I see it mainly as a solution for hobbyists. How often is it pointed out to people that no, they cannot start their raidz2 5-wide and later add one or two more drives, at least not without destroying and recreating the pool?

It won’t switch from raidz-1 to raidz-2, it won’t remove drives, it won’t switch from mirrors to raidz. Send/receive remains the right solution for those changes.

hervon · Jun 15, 2021

ZFS fans, rejoice—RAIDz expansion will be a thing very soon

ZFS fans, rejoice—RAIDz expansion will be a thing very soon

Founding OpenZFS dev Matthew Ahrens opened a pull request last week.

arstechnica.com

Yorick · Jun 15, 2021

Thanks for the link! Inclusion in OpenZFS 2.2 around August 2022 sounds about right. And then of course that needs to be adopted by operating systems.

Newfoundland.Republic · Jun 15, 2021

Yorick said:
Thanks for the link! Inclusion in OpenZFS 2.2 around August 2022 sounds about right. And then of course that needs to be adopted by operating systems.

Let the office pool start on the date. From the end of the article:

TrueNAS may very well put it into production sooner than that, since ixSystems tends to pull ZFS features from master before they officially hit release status.

Constantin · Jun 16, 2021

Some thoughts:

The article points out how the storage efficiency of the "old part" of the pool initially will be at the lower level associated with the previous pool VDEV disk / parity ratio. The effective storage capacity will only increase when the data is moved and re-written, much like with sVDEVs.
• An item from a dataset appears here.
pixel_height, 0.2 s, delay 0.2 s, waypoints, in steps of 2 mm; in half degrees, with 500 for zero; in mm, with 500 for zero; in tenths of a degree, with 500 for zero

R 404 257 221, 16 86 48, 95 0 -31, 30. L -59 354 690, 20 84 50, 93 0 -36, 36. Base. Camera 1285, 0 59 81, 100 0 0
Thus, the benefit of adding a disk is somewhat tempered unless your pool has enough space to ZFS send datasets elsewhere, or is re-written a lot. To be sure that the effective storage efficiency goes up, the pool has to be nuked (negating the benefit of expansion).
This is a feature that brings some parity re: unRAID being able to add drives to the pool. As commentators pointed out, business users usually add "full" VDEVs, not incremental drives to VDEVs.
Impacts re: padding for a 6-drive vs. a 7 drive array were interesting as well. I can't say that I paid a lot of attention to padding when I built my pool. I presume my 8-drive Z3 pool likely has padding issues, but many posts here have suggested that padding is not important if the VDEV layout stays constant. However, what impact will an expanded VDEV experience?
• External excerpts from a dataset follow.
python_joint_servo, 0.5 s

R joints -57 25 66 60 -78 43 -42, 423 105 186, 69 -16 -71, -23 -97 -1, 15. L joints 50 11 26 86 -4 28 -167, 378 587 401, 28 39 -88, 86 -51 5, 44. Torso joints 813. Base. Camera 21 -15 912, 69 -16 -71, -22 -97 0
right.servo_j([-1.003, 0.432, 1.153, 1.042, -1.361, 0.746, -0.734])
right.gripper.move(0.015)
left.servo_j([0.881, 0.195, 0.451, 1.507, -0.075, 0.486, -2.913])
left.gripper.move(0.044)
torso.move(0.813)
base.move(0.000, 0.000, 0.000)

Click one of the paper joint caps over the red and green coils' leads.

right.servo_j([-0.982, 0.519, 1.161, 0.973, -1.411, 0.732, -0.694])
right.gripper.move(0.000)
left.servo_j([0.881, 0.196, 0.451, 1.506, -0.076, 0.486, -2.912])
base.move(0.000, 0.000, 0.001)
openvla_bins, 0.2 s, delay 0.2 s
So, I understand why the ZFS team took the pragmatic approach of not fully-reconstituting / optimizing the pools when sVDEVs are added or individual drives are added to a VDEV during expansion. It's the conservative thing to do. But net-net, it likely makes more sense to make multiple backups (ideally to another ZFS system) followed by rebuilding the pool from the ground up and moving the data back.

Ericloewe · Jun 16, 2021

Constantin said:
Impacts re: padding for a 6-drive vs. a 7 drive array were interesting as well. I can't say that I paid a lot of attention to padding when I built my pool. I presume my 8-drive Z3 pool likely has padding issues, but many posts here have suggested that padding is not important if the VDEV layout stays constant. However, what impact will an expanded VDEV experience?
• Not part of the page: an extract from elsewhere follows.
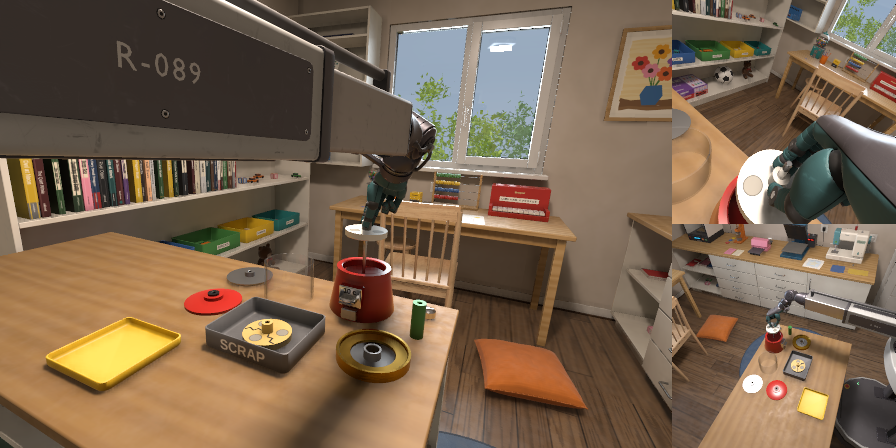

Little to no change, if you're using compression. Compressed blocks don't tend to neatly line up anyway.

Constantin · Jun 16, 2021

Interesting. I have kept compression off since most of my pool is either efficient (JPEG) or already compressed (sparsebundles, disk images, etc). That was for the benefit of the sVDEV, to minimize metadata.

Some of my system image backups had over a million small files in them. That has a significant impact on rsync and like backup performance and metadata space requirements. Bundle it all up in a mountable disk image format and the metadata reduces considerably (2.5% vs less than 1% of pool capacity, IIRC).

Anyhow, it’s a cool feature and when it comes, I have no doubt some home users will use it on occasion.

Yorick · Jun 16, 2021

I’m not so sure the efficiency thing is a big deal. The data don’t take up more space post expansion, they’re just not stored quite as efficiently as they could be. I think some real world examples showed a potential 3% space gain by rewriting. That’s a lot of effort for not a lot of gain.

Yorick · Jun 21, 2021

Efficiency calculator spreadsheet: ZFS RAIDZ VDEV Expansion efficiency calculator - Google Sheets . Make a copy to use it! And do check my math - I think it's as simple as I have it, but if I have a brain fart there, point it out please.

As you'd expect, if you come from "4-wide raidz2", the potential efficiency gains are far larger than if you come from 6-wide. Everyone's own estimation as to whether a rewrite of all existing data is worth it.

Yorick · Jun 21, 2021

louwrentius over on github writes:

"I'm not sure that math is right. The scenario is that you add one drive at a time. If we take the original example and go from 4 drive RAIDZ2 to 10 drive RAIDZ2, what you basically will observe is that there will be data stored at various efficiency levels at each step when you add a drive. This is not taken into account in your calculation and that makes things seem worse than they are, I think, but maybe I'm wrong."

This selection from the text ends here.